If America is, as they lament, singularly decadent, materialistic and hedonistic, then its global reach should be rebutted, before more societies are absorbed into America’s miasma of “ruthless market ideology” and “virulent cultural libertinism.” Portraying China under its current regime as a “civilizational equal” also sounds ominous. Perhaps in their eyes China’s Confucian traditionalism compensates for its police state terrors. But markets fueled by slave labor and adjudicated by apparatchiks of a totalitarian political party don’t seem morally equal to American economics.
Ahmari, Pappin and Deneen echo Old Right isolationists except that crowd generally was ardently enthusiastic about America and thought overseas squabbles undeserving of American exertions. Integralists and their fellow travelers are not enthusiastic about the American regime, built upon “liberal” democracy, individual rights and pluralism. In their loftiest dreams, America’s Protestant and Enlightenment inspired republic, premised on universal ideals about human equality, must be dismantled. Its replacement would be a less presumptuous traditional society of hierarchy and order, ideally under a confessional state in which the church mediates the big questions.
In this sense, America would more resemble Russia and China, saved from liberalism, and controlled by a central authority attuned to the organic impulses of earlier civilization. In other words, America becomes something other than America, which is a utopian fantasy.
Also utopian is the Ahmari/Pappin/Deneen vision of America escaping global conflict through restraint and withdrawal. A more authentic integralism would at least understand that geopolitics are the constant rumble of clashing civilizations and competing interests. America under a confessional state and morally redirected according to their dictates would be no less in conflict with China and Russia, among others. The conflict might even be greater. Democracies generally prefer commerce and peace over war. Theocracies and traditional societies more easily go to war over principle and honor.
Calls for American withdrawal from the world assume that America is the disruptive influence and that its abstention from international competition will safeguard its tranquility. But circumstances often dictate otherwise. Woodrow Wilson campaigned as a peace candidate.

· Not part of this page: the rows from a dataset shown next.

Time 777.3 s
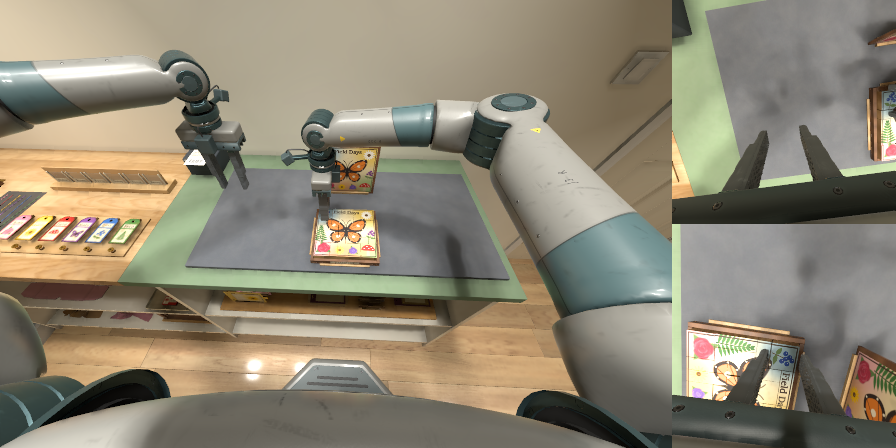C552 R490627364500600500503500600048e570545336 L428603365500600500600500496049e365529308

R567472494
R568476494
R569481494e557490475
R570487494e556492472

FDR pledged no American boys dispatched to foreign wars. LBJ was the alternative to a purported warmonger. George W. Bush ran on opposition to nation building. As Lincoln once noted, he did not control events, events controlled him.
Restraint amid great events on the world stage is generally wise. Patience and the passage of time, backed by watchful preparation, are usually preferable to rambunctiousness. Deterrence can be measured and not obsessive or apocalyptic. We should have no illusions about our own virtues. But neither should we discount the aggressions and malevolence of dictatorships that lack the restraints of public opinion and often need the threat of conflict to bolster their own standing and legitimacy. They can in fact be quite monstrous and far more lethal than any “ruthless market ideology.”
All nations have their tawdry internal corruptions that should preclude national sanctimony. But wise nations abjure naïveté and don’t pretend they can sustain peace and security by closing their eyes and praying for their own sanctification. Providence does not favor nations that imagine they can pursue holiness while escaping reality and responsibility.